- Episode no.: Season 6 Episode 19
- Directed by: Michael Gershman
- Written by: Steven S. DeKnight
- Production code: 6ABB19
- Original air date: May 7, 2002

Guest appearances
- Danny Strong as Jonathan Levinson; Adam Busch as Warren Mears; Tom Lenk as Andrew Wells; Amy Hathaway as Christine; Nichole Hiltz as Diana; James C. Leary as Clem; Garrett Brawith as Frank; Tim Hager as Administrator; Stephan Marks as Guard #1; Christopher James as Guard #2; Kate Orsini as Girl in Bronze;

Episode chronology
| ← Previous "Entropy" | Next → "Villains" |
- Buffy the Vampire Slayer season 6

= Seeing Red (Buffy the Vampire Slayer) =

"Seeing Red" is the 19th episode of season 6 of the television series Buffy the Vampire Slayer. The episode aired on May 7, 2002, on UPN. In North America, this episode was somehow syndicated onto UPN affiliates a week early by accident. Although none of them broadcast the episode by mistake, the episode was leaked onto the internet more than a week before it was slated to air. The episode was also noted for its drastic and controversial content, being the only episode of the series to air at an alternate time on the Canadian family network YTV.

==Plot==
After their reconciliation, Tara confirms Willow's suspicions that Buffy and Spike have had a sexual relationship, adding that Buffy feels ashamed of her sexual relationship with Spike. Willow is hurt that she was never told, but simply puts it aside when she remembers what Buffy is going through. Buffy breaks into the Trio's lair, but finds the place deserted and ensnared with traps. She escapes, managing to grab a few items before large saw blades tear apart the house. Anya sits with a young scorned woman who wants to wish vengeance on her cheating boyfriend, but Anya is distracted by her own relationship problems to notice the young woman's wish. Dawn visits Spike at his crypt, informing him that she knows he had sex with Anya and Buffy. She lectures him about hurting Buffy when he supposedly loves her.

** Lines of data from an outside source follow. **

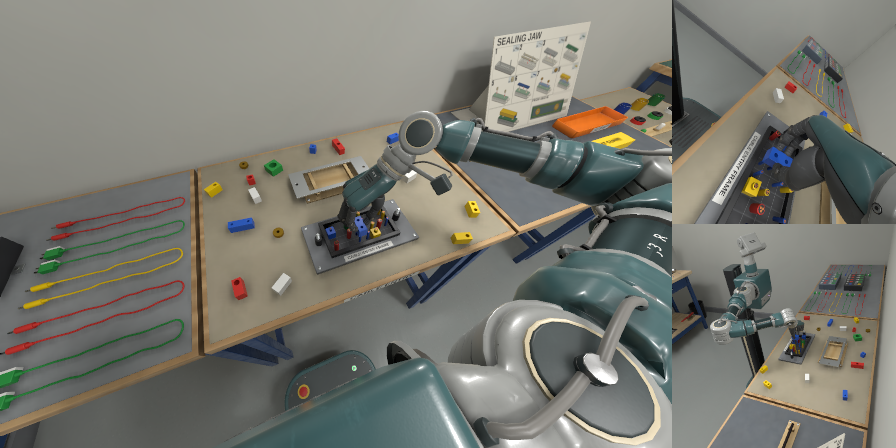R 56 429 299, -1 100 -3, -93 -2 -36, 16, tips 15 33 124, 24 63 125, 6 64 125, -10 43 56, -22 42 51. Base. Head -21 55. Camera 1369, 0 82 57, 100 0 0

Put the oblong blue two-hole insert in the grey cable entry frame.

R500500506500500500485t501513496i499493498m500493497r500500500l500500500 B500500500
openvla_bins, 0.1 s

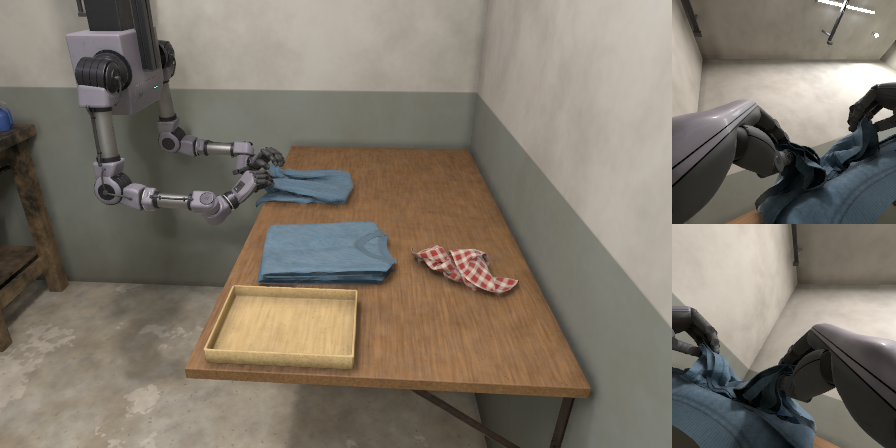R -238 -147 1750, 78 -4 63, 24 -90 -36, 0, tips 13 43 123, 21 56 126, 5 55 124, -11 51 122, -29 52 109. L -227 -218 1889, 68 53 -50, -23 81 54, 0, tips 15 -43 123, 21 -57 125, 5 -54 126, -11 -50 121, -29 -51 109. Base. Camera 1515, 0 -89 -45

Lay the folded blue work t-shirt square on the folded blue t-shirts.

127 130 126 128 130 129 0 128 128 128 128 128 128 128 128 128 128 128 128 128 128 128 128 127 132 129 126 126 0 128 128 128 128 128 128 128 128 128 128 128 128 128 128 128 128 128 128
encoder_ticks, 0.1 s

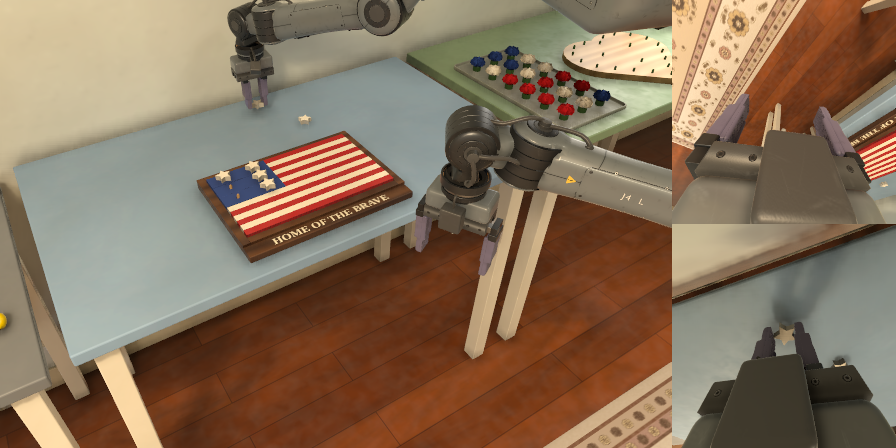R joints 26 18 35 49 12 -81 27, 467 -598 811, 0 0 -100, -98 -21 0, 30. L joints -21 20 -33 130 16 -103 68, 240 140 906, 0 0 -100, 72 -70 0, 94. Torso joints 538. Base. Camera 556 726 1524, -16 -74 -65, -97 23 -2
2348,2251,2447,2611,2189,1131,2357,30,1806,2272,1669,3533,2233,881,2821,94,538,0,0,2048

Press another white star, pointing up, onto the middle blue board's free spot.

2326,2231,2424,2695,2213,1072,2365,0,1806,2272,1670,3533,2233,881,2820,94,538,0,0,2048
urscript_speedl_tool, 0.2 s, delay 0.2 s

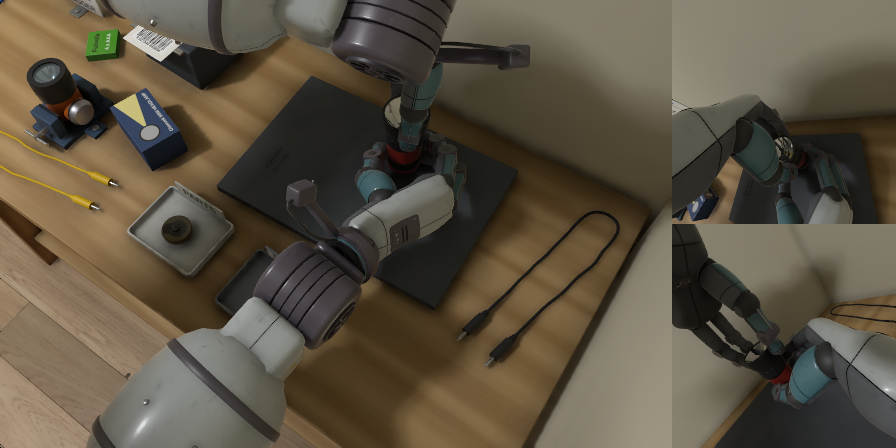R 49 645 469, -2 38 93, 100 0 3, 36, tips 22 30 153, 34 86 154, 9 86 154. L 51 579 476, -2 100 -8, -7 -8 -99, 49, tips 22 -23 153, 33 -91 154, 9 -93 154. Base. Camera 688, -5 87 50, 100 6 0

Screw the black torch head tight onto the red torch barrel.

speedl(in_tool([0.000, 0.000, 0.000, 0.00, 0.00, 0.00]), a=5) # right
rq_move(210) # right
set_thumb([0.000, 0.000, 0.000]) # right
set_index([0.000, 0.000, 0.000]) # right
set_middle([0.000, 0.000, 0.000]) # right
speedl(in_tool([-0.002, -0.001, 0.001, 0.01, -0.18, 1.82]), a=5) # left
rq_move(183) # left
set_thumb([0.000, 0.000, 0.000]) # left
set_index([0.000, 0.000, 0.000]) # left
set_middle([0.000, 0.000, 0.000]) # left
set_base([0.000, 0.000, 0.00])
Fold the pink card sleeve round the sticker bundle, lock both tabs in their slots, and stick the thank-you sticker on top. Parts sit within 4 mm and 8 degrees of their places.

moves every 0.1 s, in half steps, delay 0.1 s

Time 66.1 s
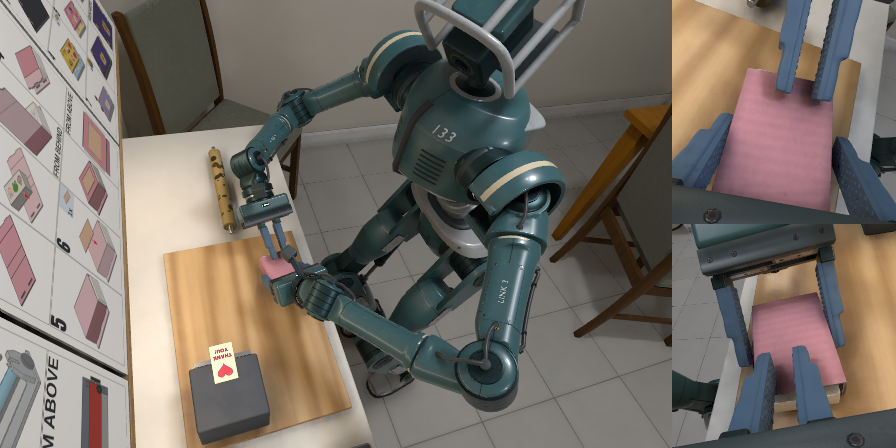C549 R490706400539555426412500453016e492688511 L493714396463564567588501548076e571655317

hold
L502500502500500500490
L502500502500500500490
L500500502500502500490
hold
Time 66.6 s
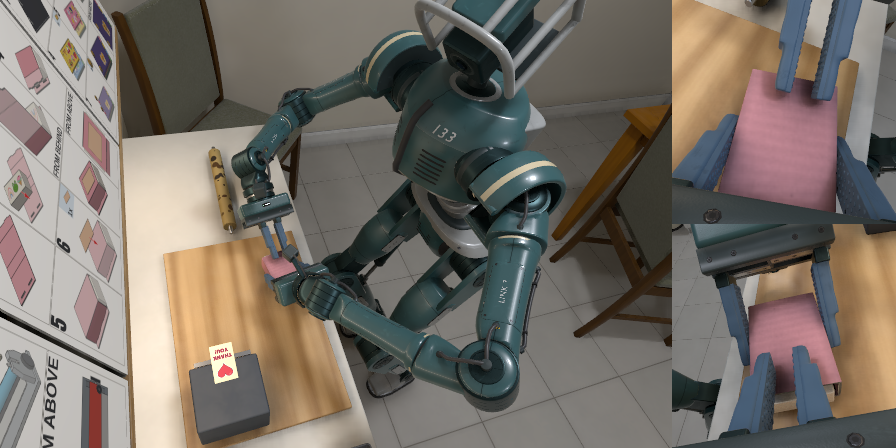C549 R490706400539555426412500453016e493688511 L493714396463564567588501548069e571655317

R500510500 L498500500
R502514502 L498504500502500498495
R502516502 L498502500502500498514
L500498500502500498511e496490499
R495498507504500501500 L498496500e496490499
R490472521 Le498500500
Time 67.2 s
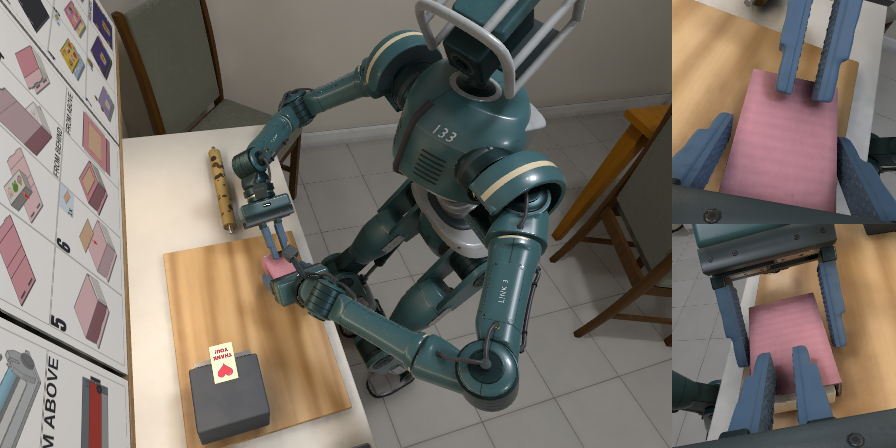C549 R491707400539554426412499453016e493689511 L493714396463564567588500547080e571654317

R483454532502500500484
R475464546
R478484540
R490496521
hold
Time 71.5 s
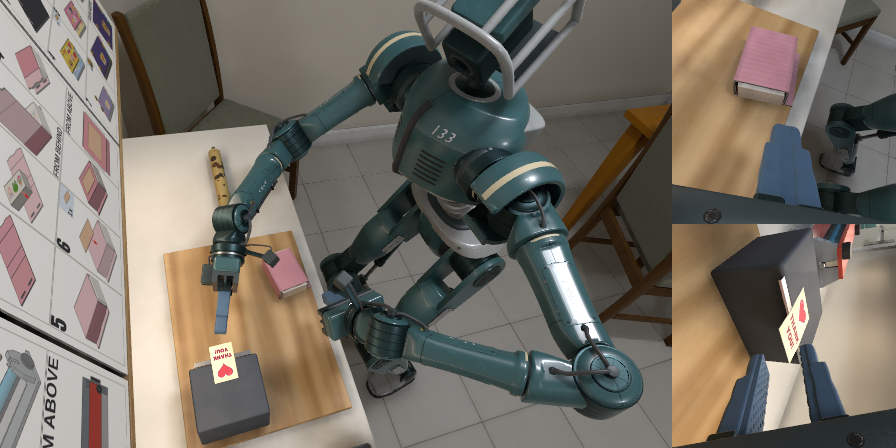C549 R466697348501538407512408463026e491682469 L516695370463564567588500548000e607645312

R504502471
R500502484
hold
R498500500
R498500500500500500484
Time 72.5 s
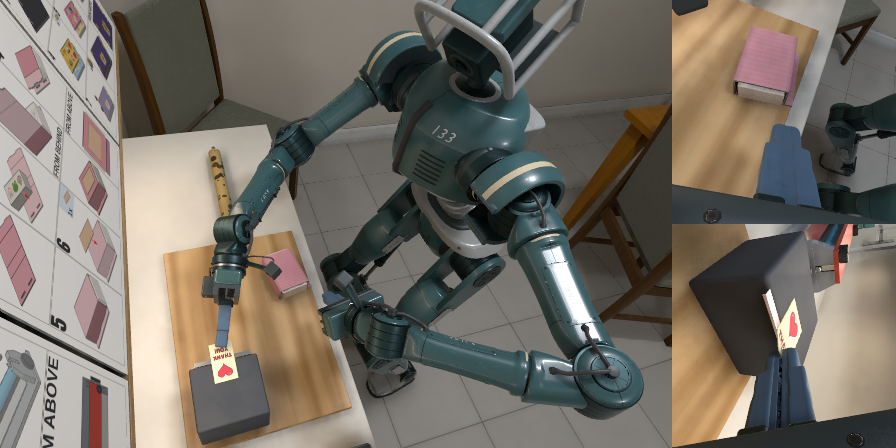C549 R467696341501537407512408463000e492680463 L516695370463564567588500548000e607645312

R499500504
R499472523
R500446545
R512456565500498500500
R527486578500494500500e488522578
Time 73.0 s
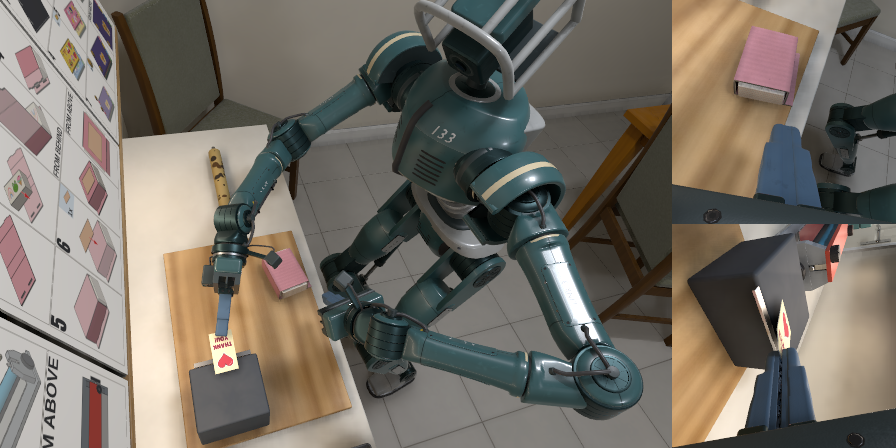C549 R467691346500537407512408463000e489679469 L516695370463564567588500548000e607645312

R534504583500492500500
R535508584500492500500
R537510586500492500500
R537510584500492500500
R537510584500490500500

Meanwhile, in a cave, the Trio kill a large Nezzla demon who is guarding the Orbs of Nezzla'khan. Warren and Andrew make Jonathan wrap himself in the dead Nezzla's skin to cross a barrier that can only be passed by one of the demons, and as he fetches the orbs the other two conspire against him. Warren tests the power of the orbs and is pleased when he can easily kill another demon.

Xander, aghast that Buffy had sex with Spike, storms out of an argument with her. He leaves for The Bronze when the Trio enter. Now enhanced with power, Warren hits on a former schoolmate's girlfriend, and when the woman's boyfriend steps in Warren fights off the boyfriend and several others with ease. Xander tries to intervene but is tossed aside. Later, Buffy, badly injured from patrolling earlier, runs a bath for herself when Spike shows up uninvited and tries to convince her that she loves him. She protests as he forces himself on her, his attempt to make her feel love for him again. With her back injured, Buffy barely manages to stop his advance on her. Immediately horrified by his behavior, Spike attempts to apologize, but Buffy knows he only stopped because she made him. He flees before Xander finds his coat on the stairs, then finds Buffy on the floor in the bathroom with a large bruise on her leg. Xander is stopped from going after Spike when Willow and Tara arrive to tell Buffy they found plans indicating the Trio are planning to steal a large amount of money. After Xander warns her of Warren's new strength, Buffy rushes off to stop them.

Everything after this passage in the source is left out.